I have some parameter $\theta$ which has a certain probability distribution in the interval $\theta \in [0,1]$ and I know that the first two raw moments are equal $E[\theta^2] = E[\theta] = p$.
So $Var\theta = E[\theta^2] - E[\theta]^2 = p(1-p)$.
So it looks and walks like a Bernoulli distribution. Is it? Why?
Edit: Thanks for the hints, all I could reason about for now is that if by absurd it wasn't a Bernoulli distribution then it most exist a point $a \in (0,1)$ s.t. $f(a) > 0$ (where $f$ is the pdf).
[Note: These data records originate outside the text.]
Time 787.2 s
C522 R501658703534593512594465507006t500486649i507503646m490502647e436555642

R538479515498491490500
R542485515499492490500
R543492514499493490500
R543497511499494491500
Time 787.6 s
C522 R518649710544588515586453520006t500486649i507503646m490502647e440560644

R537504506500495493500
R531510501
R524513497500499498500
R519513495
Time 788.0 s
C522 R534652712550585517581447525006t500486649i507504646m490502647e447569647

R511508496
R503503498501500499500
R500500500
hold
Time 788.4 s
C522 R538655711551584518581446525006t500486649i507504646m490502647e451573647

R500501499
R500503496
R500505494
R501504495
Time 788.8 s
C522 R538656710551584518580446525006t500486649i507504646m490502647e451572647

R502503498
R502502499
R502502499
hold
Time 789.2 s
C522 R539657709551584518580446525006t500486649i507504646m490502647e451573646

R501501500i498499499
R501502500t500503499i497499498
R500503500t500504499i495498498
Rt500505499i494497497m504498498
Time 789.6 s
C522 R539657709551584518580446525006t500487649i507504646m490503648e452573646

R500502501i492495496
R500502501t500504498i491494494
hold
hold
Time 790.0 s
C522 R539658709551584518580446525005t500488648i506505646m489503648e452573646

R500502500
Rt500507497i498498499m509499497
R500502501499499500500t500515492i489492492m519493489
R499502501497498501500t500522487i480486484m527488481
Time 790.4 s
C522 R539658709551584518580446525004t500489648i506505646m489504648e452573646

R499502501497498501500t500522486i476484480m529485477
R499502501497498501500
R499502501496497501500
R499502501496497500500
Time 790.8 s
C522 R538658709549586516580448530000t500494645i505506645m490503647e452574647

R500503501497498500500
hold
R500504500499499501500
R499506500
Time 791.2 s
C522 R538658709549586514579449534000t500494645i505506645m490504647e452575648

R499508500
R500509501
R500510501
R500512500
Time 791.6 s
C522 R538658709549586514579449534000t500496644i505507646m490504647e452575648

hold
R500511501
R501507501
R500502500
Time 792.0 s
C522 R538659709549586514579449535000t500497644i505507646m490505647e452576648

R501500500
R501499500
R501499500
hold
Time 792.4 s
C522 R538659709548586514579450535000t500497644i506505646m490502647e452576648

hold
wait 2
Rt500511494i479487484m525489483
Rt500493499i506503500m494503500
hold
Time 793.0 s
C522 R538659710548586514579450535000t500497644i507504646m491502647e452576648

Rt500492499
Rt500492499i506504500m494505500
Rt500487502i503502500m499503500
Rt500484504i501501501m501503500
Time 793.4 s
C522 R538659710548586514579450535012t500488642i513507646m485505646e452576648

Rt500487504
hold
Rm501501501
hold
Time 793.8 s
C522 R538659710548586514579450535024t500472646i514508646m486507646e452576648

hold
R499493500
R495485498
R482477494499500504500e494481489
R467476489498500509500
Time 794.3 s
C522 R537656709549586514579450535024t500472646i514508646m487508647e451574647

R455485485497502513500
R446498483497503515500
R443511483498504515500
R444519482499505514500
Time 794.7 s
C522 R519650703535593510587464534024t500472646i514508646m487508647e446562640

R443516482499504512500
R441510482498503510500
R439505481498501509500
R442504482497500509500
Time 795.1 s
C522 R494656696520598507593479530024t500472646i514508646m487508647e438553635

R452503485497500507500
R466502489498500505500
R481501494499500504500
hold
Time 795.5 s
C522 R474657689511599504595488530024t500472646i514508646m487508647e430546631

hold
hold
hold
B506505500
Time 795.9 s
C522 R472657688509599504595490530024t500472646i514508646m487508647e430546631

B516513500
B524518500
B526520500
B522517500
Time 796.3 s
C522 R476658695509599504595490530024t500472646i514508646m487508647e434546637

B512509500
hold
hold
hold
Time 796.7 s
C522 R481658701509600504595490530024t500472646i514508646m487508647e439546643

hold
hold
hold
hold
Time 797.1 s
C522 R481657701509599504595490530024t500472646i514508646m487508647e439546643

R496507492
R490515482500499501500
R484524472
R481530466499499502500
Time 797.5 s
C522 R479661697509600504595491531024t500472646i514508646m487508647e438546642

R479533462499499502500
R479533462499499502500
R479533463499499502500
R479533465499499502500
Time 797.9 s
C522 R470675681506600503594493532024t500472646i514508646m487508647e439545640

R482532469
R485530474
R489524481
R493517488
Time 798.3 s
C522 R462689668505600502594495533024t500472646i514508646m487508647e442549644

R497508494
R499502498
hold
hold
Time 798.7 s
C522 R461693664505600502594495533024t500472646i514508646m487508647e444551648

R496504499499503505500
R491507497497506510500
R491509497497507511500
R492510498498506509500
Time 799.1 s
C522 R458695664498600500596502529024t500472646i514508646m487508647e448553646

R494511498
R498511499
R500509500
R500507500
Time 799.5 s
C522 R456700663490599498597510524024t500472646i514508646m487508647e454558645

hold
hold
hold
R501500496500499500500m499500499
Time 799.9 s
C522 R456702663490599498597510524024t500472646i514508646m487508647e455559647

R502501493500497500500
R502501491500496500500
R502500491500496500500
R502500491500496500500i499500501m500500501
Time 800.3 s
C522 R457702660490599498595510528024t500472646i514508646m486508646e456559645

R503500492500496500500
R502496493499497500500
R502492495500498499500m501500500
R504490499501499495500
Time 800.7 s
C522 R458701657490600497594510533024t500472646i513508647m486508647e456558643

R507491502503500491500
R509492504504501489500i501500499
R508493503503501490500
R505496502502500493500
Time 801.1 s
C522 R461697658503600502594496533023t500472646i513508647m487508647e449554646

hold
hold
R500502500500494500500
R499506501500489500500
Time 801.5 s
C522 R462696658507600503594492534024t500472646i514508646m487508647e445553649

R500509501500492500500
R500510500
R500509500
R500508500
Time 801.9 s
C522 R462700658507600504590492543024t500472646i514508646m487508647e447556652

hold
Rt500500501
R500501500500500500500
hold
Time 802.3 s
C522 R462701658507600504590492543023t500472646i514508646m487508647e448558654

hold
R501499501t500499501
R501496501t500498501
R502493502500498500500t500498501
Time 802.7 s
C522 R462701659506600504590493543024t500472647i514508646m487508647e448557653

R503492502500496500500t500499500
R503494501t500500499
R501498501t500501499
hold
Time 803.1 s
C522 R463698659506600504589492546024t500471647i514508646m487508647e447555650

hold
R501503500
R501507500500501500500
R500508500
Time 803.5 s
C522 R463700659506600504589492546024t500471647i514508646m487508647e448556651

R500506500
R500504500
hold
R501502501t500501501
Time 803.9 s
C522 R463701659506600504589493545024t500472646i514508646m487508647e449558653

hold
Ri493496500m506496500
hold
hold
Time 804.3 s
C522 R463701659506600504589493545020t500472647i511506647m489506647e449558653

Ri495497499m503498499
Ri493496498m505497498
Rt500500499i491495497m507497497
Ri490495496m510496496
So:
$$
E[\theta] = \int_0^1 x f(x) dx = p =
E[\theta^2] = \int_0^1 x^2 f(x) dx \\
\int_0^1 x f(x) dx= \int_0^1 x^2 f(x) dx \\
\int_0^1 (x - x^2) f(x) dx = 0
$$
Now the first part $(x - x^2)$ is strictly positive for any $x \in (0,1)$ and is zero only for $x=0$ or $x=1$. $f(x)$ is non-negative by definition since it's a pdf. So in order for an integral of a non-negative function to be exactly 0 we need that non-negative function to be $g(x) = 0 \ \forall x \in [0,1]$. So: $$ (x - x^2) f(x) = 0 \ \forall x \in [0,1] \iff f(x) = 0 \ \forall x \in (0,1) $$
Is this proof valid? Could this be proved more easily? The fact that I'm talking about a distribution for which I don't know if it's discrete or is continuous makes it very difficult to me.
Since $θ∈[0,1],$ we have $$θ−θ^2≥0.$$ On the other hand, by hypothesis, $$E(θ−θ^2)=0.$$ Therefore, almost surely, $θ−θ^2=0$ i.e. $θ∈\{0,1\},$ i.e. $θ$ has a Bernoulli distribution.